Government and CAA hope that “community engagement” will remove aircraft noise problems with 3rd runway
The proposed 3rd runway at Heathrow is intended to increase the number of annual flights to 740,000 per year – an increase of 260,000 from the current cap of 480,000. This will mean huge numbers of people newly affected by aircraft noise, and changes to the noise for those currently affected. New flight paths would be required, and these would need to be consulted on. The government and the CAA have misguided faith in the magic solution of “community engagement” to solve the noise problems. In the recent documents from the DfT and the CAA, there are numerous comments about how Heathrow will be required to “engage.” The fallacy, and the incorrect impression it is intended to create (especially to the naive) is that somehow having information about the noise, and being told about it, makes it less of a problem, and less annoying (stressful, depressing, or damaging to house prices). Some examples of the disingenuous and guileful wording are: (CAA) “… airport expansion can only be permitted if there is a credible package of measures to deal with local communities.” … On legitimate concerns of local communities that “… will require changes to operating practices and full community participation in the airspace changes that will be required.” And (DfT) “Proposals will be brought forward …. including the way in which affected communities can best be engaged.”
From CAA press release:
The regulator has also told the airport to set out clear plans for engaging with local communities and addressing their legitimate concerns around issues such as compensation, operational procedures and participation in the airspace change process.
Andrew Haines, Chief Executive of the CAA, said:
“…. We also expect the airport to ensure the legitimate concerns of communities near the airport are properly and fully considered and that a credible package of measures to manage those concerns is in place.”
From CAA CAP 201466:
– Airport must manage the legitimate concerns of local communities
The regulator has also been clear that any new capacity must consider the legitimate needs and concerns of affected local communities.

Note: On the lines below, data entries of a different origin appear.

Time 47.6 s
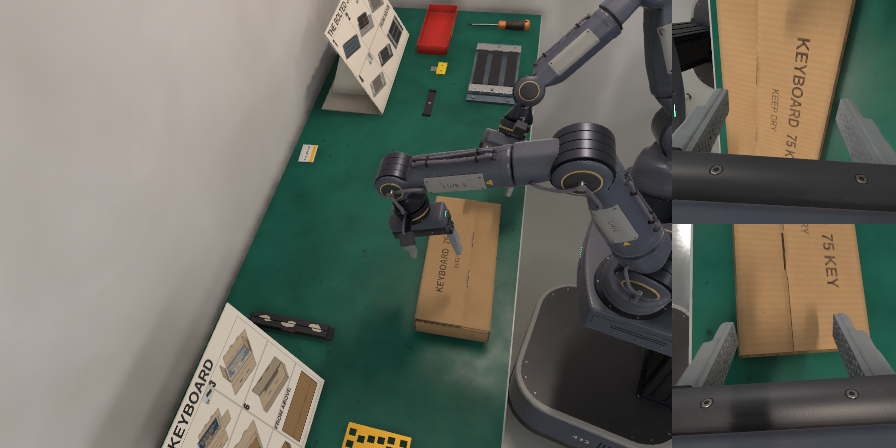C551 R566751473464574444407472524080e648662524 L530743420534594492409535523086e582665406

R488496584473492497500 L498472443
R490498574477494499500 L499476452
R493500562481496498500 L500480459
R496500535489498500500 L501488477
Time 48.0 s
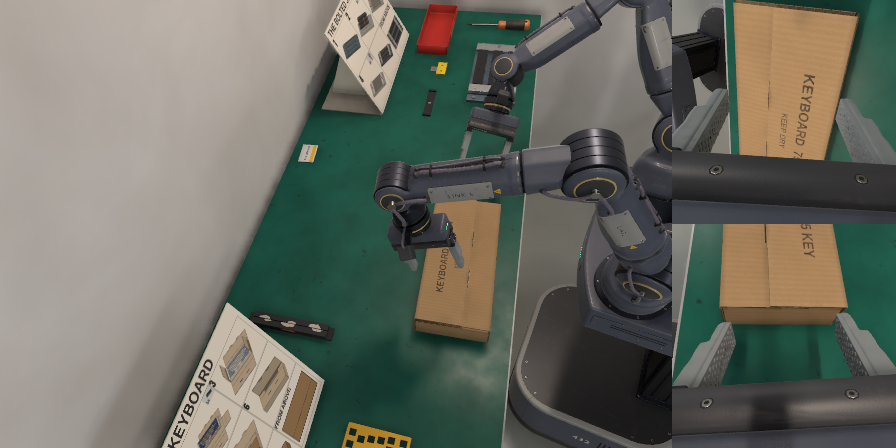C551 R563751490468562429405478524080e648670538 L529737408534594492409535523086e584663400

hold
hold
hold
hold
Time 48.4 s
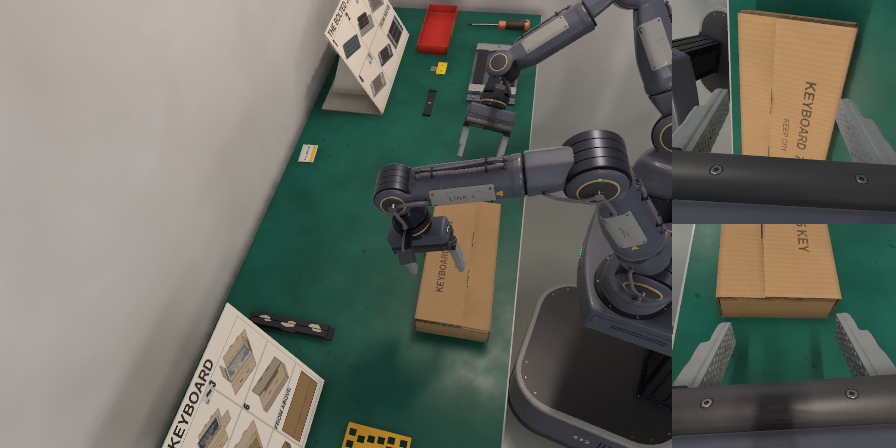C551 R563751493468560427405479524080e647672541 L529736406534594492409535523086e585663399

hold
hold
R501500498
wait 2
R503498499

As well as setting the maximum amount the airport can charge airlines and also establishing minimum service standards for the airport, the CAA also has other roles to play. These include implementing Government policy on airspace changes to ensure the best balance is reached between safety, efficiency and community impact;
Subsequent consultations will set out our views on other elements of the economic regulation framework, including:
■ compensation to local communities (e.g. in relation to noise and blight)
The DfT statement on its website says:
Proposals will be brought forward to support improvements to airspace and how to manage noise, including the way in which affected communities can best be engaged and whether there is a role for a new independent aviation noise body as the Airports Commission recommended.
The Airports Commission concluded that even with the extra flights added by the airport’s expansion fewer people would be affected by noise from Heathrow by 2030 than are today.
The failings of Heathrow’s current “community engagement”
With the objective of “ticking the box” of community engagement, Heathrow set up a “Heathrow Community Noise Forum” (HCNF) a couple of years ago. Many community groups have joined it, and given up a lot of their time attending its meetings, in the hope of getting some small improvements in the noise situation that Heathrow inflicts on them.
There is huge dissatisfaction among many of the groups, and the impression that Heathrow is just going through the motions. Heathrow has no intention of reducing the noise they suffer, and is using the HCNF to impress the government, the CAA etc that they are “engaging” effectively, and can make out that they have done what is required.
There is a lot of the Teddington Action Group’s (TAG)website on this, (October 2016) at http://www.teddingtonactiongroup.com/2016/10/24/tag-responds-to-matt-gorman-on-the-value-of-hcnf/
One paragraph from the letter from TAG to Heathrow’s Matt Gorman states:
“Whilst we welcome your suggested improvements to HCNF processes, we are very concerned that you see the ultimate goal of the Forum as delivering airspace modernisation. This is not the reason why communities have given up their time to attend – which is probably exactly why so many groups are so dissatisfied with the process to date and are seriously questioning the value of their investment in time. If we are really expected to believe that the HCNF has any influence whatsoever, then we need to see improvements in the current noise environment – before any further steps towards airspace modernisation are implemented. To this end we would expect to see Heathrow come forward now with specific and tangible plans to achieve noise reductions.”
It would appear that Heathrow’s current offerings in terms of “community engagement” leave a very great deal to be desired.
If this is what is meant by the DfT and the CAA, in terms of how Heathrow will make the extra noise from an enlarged airport acceptable to communities, they should re-think. The current system of a Forum, like the HCNF (which, frankly, Heathrow uses for its own purposes) is not adequate.
It is merely a fig leaf that does virtually nothing to solve the problem it was set out to solve. It is merely an attempt to whitewash over very significant noise problems, to keep on with “business as usual” with less vociferous opposition.